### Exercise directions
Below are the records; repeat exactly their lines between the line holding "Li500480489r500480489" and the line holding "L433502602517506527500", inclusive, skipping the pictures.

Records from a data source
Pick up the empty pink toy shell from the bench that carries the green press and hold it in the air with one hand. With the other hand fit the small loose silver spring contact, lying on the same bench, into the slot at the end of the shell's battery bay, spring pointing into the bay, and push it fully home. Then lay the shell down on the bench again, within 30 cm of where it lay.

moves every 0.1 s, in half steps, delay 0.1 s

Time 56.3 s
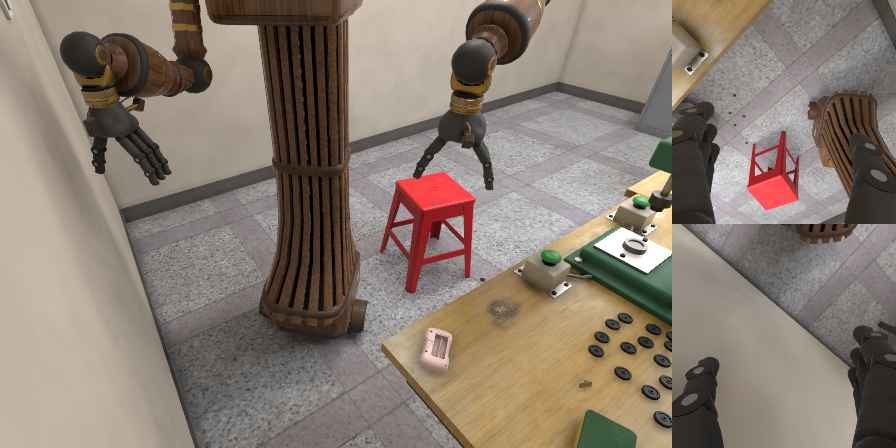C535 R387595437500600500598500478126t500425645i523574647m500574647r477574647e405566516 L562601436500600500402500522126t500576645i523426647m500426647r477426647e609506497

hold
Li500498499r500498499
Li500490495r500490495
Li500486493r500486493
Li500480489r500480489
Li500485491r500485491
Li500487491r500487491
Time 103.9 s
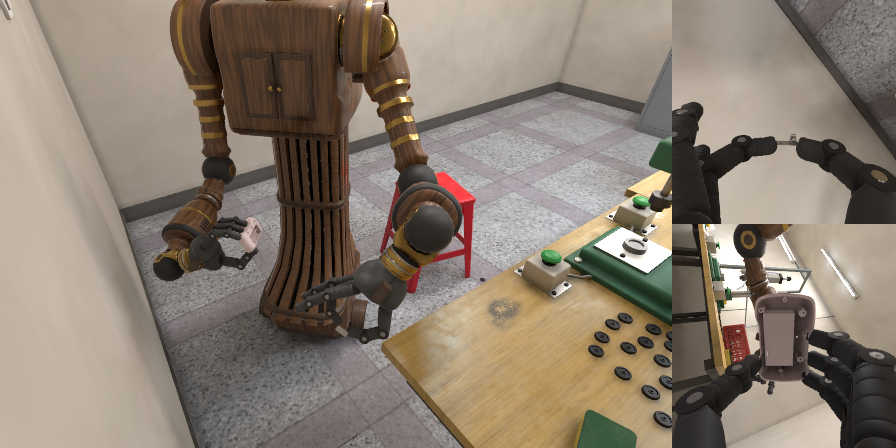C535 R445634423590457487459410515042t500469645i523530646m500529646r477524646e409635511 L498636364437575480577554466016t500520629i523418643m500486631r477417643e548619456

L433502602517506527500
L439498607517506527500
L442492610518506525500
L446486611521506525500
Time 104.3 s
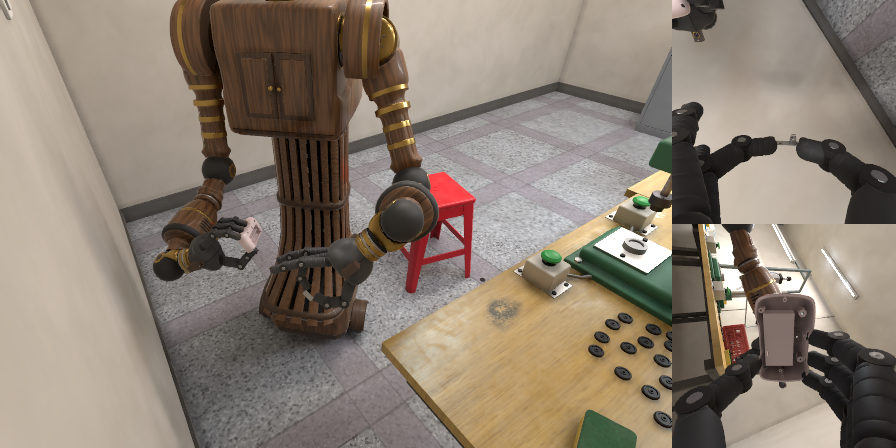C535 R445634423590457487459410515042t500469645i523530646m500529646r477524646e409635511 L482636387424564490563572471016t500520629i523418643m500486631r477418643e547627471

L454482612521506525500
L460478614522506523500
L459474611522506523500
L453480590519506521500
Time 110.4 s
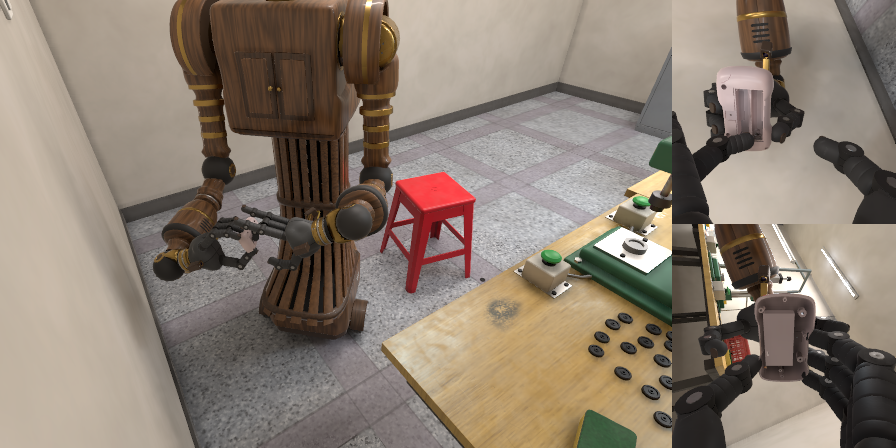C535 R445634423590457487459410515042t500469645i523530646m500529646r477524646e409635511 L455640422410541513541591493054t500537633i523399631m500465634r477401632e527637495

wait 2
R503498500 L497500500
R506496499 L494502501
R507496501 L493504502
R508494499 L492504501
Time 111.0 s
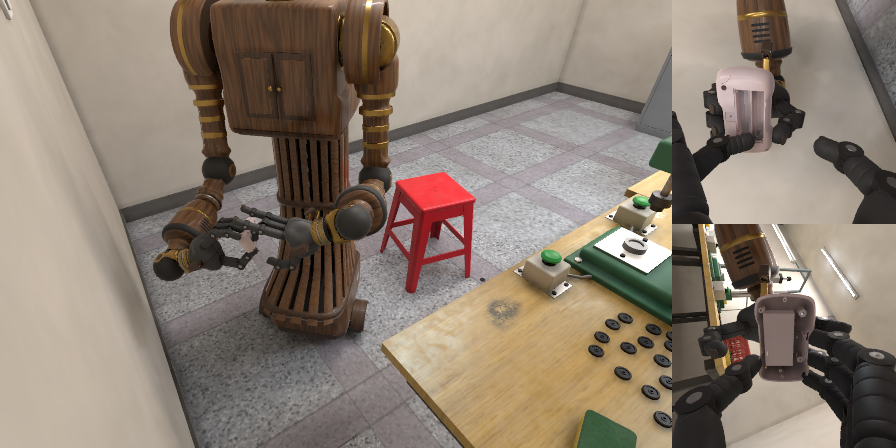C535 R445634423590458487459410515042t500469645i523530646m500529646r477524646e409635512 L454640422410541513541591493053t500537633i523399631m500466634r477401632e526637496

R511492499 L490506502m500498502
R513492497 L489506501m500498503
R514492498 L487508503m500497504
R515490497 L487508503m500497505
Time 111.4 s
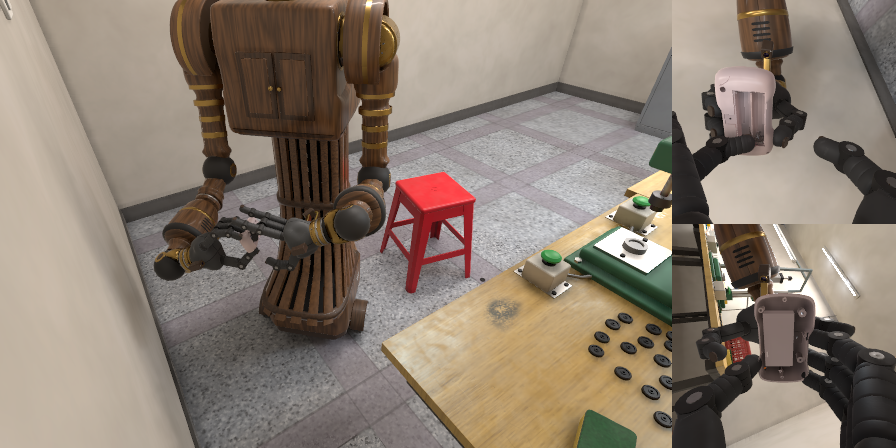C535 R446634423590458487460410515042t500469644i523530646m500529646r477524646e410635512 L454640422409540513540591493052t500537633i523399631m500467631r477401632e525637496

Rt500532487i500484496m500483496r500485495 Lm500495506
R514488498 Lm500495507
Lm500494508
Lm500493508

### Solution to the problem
Li500480489r500480489
Li500485491r500485491
Li500487491r500487491
Time 103.9 s
C535 R445634423590457487459410515042t500469645i523530646m500529646r477524646e409635511 L498636364437575480577554466016t500520629i523418643m500486631r477417643e548619456

L433502602517506527500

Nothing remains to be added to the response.